Key questions which would help better quantify the benefits of this plan include:

  • What LANL capital projects and capital equipment purchases could be avoided, at what cost savings?
  • What personnel and other operational costs could be avoided?
  • Overall, how much money would this plan save relative to the current plan?
  • What benefits would there be in plutonium facility space needed, in material at risk (MAR), in waste production, and in conflicts with other programs, already somewhat severe?
  • How would transportation and housing needs be affected?
  • How much faster could SRPPF be completed in the absence of competition with LANL for designer time, gloveboxes, and other resources? In this regard, NNSA should be required to produce a plan to essentially eliminate -- not just reduce -- program risk at SRPPF. Absent such a plan, NNSA is not really serious about pit production.
  • How many pits would be produced at SRS given the resulting schedule and by when?

***

In its latest plan to solve its interrelated transportation, infrastructure, and housing problems, LANL now proposes to open one or more research "mini-campuses" and labs in Santa Fe and/or Bernalillo (see presentation and video in "Los Alamos to metastasize as weapons mission outgrows site Lab management to present before local government Tuesday 7/18/23, 6 pm MDT," Jul 17, 2023). Opposition is growing.

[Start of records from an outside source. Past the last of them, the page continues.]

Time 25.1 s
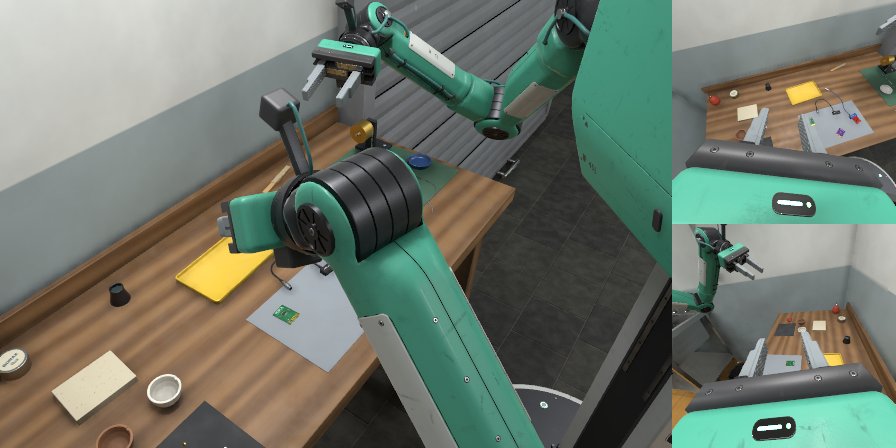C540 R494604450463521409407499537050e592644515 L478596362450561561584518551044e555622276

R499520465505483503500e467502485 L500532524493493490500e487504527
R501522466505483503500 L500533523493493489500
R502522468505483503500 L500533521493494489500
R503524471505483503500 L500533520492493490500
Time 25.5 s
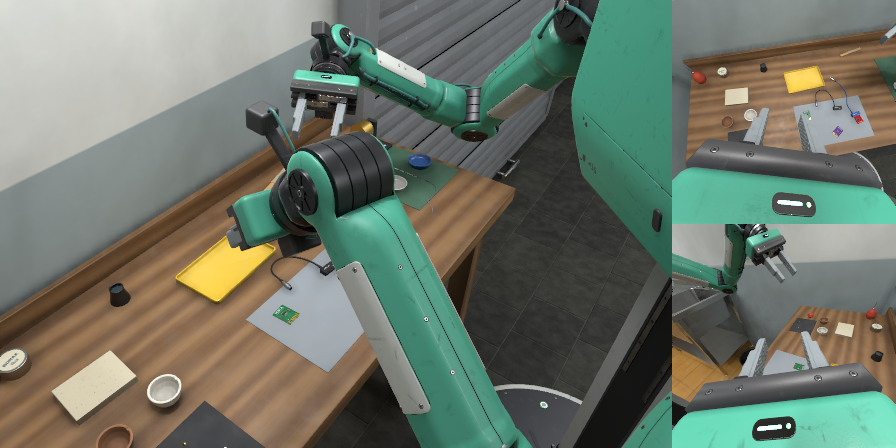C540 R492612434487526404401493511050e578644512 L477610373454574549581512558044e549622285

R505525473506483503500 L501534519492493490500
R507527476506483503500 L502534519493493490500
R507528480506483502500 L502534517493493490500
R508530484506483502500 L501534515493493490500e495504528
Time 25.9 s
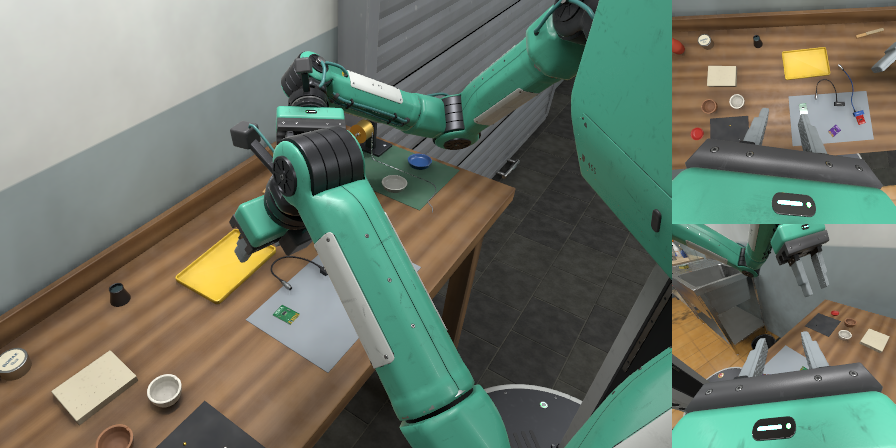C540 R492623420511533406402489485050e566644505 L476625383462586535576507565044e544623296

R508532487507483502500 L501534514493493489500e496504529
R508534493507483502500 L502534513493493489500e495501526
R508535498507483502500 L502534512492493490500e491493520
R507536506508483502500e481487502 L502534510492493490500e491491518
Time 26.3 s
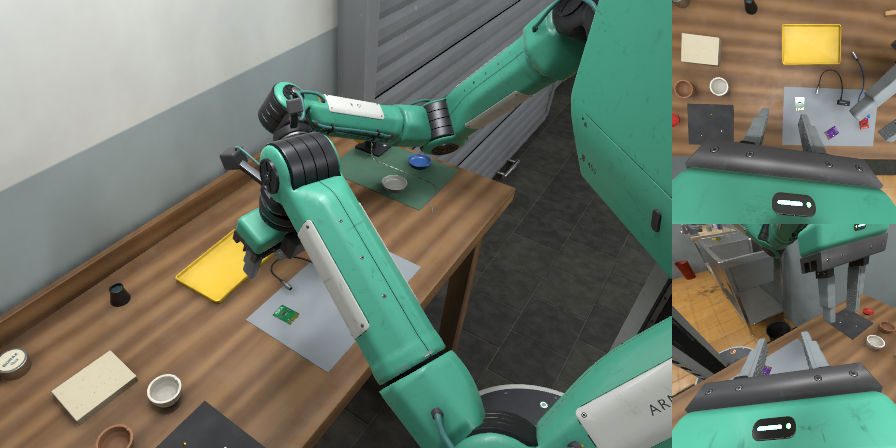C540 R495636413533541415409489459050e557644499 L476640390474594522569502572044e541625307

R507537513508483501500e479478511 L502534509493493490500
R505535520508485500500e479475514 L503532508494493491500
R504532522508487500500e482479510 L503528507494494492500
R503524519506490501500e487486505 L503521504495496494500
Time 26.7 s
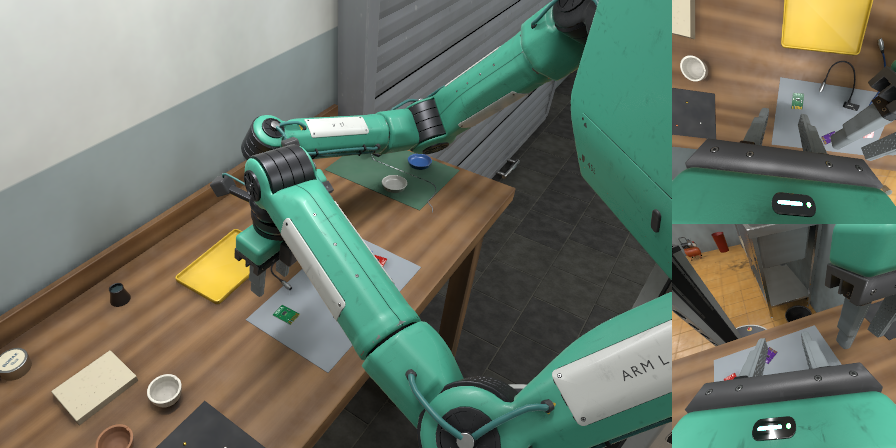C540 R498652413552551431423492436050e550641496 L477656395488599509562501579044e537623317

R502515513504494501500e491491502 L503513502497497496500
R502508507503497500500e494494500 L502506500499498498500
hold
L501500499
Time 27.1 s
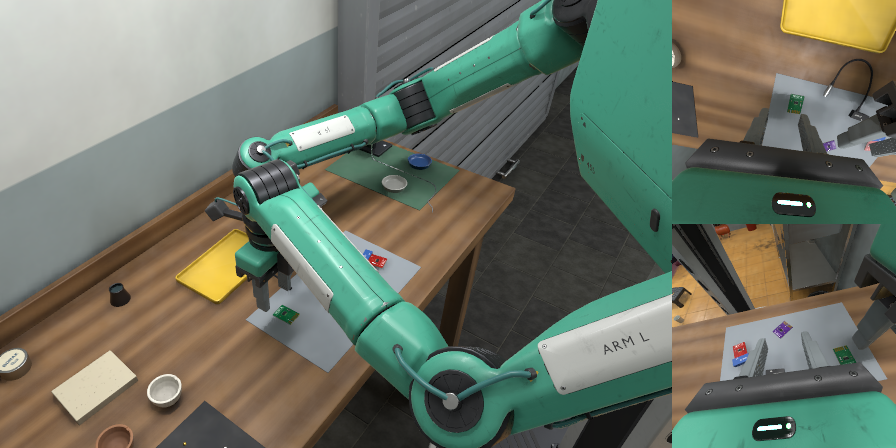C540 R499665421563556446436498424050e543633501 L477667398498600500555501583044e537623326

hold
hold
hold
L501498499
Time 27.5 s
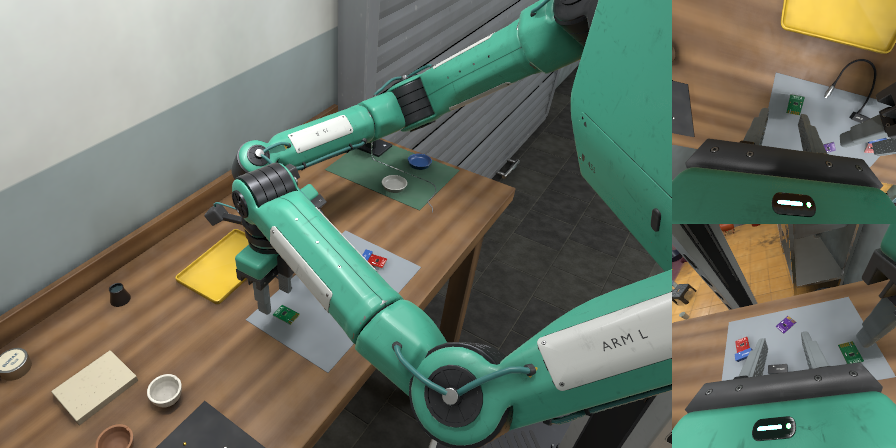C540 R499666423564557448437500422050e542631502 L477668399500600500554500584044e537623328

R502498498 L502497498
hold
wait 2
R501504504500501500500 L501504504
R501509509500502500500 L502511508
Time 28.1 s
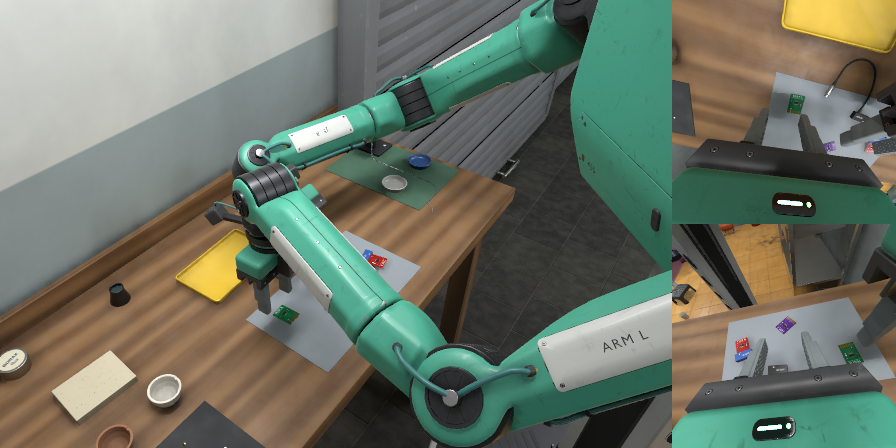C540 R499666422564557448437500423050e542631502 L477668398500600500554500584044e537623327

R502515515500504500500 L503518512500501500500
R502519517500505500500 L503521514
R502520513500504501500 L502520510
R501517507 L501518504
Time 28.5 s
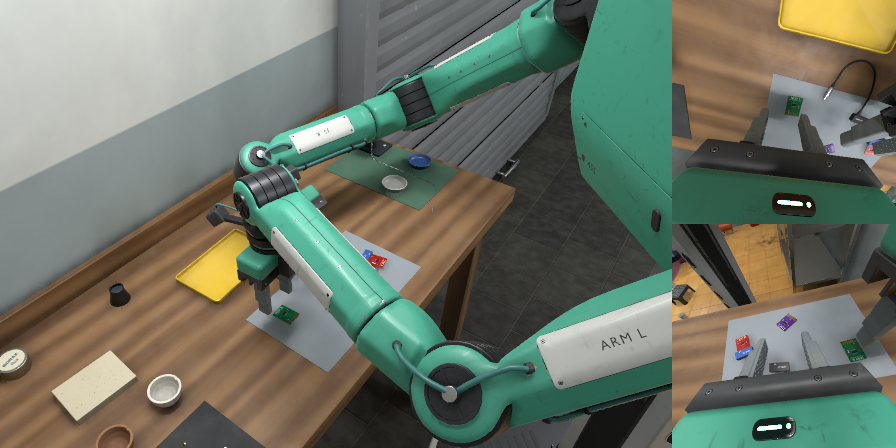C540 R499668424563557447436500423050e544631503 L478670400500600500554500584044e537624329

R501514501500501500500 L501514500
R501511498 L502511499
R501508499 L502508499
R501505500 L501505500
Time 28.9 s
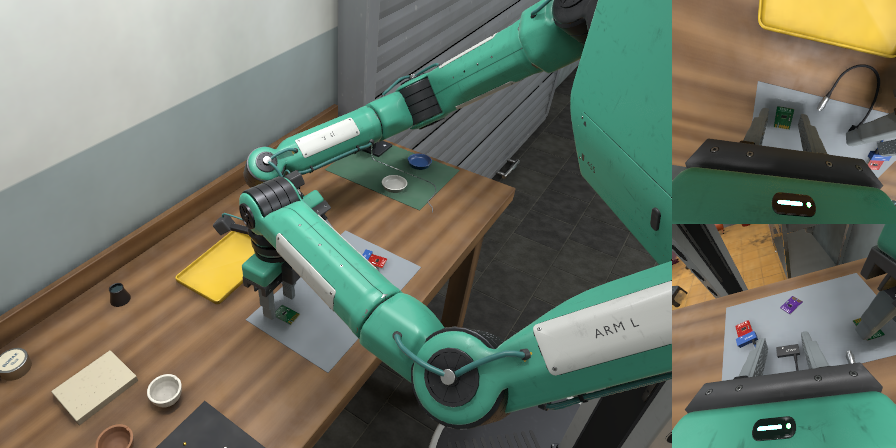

Prior plans included a new high bridge over the Rio Grande and associated highways through a Native American heritage area of notable scenic value, and when that failed, trailer parks and "man camps" on Indian Pueblos. The latest plan is to use several dozen intercity buses to transport workers from large regional parking lots, transferring them to smaller on-site buses, is still active (LANL Transportation Plan FY23, LA-UR-22-31888, Nov 9, 2022.) We believe this hair-brained plan will never work.

***

Other related news reports, analyses, press releases, and articles of interest can be found here. Of recent note, see

Final remarks, from here:

"The new pits LANL would make are not needed for any current stockpile weapon system, nor will they ever be needed for that purpose. The entire LANL pit production program is superfluous. Every dollar spent at LANL on this program is wasted. Every drum of waste produced in the process need not have been produced. Every career spent making these pits, or supporting the work, is a career that could have been spent building a sustainable, moral, responsible future. The LANL pit production program is a symptom of pure arrogance, greed, and management failure at the highest levels of government."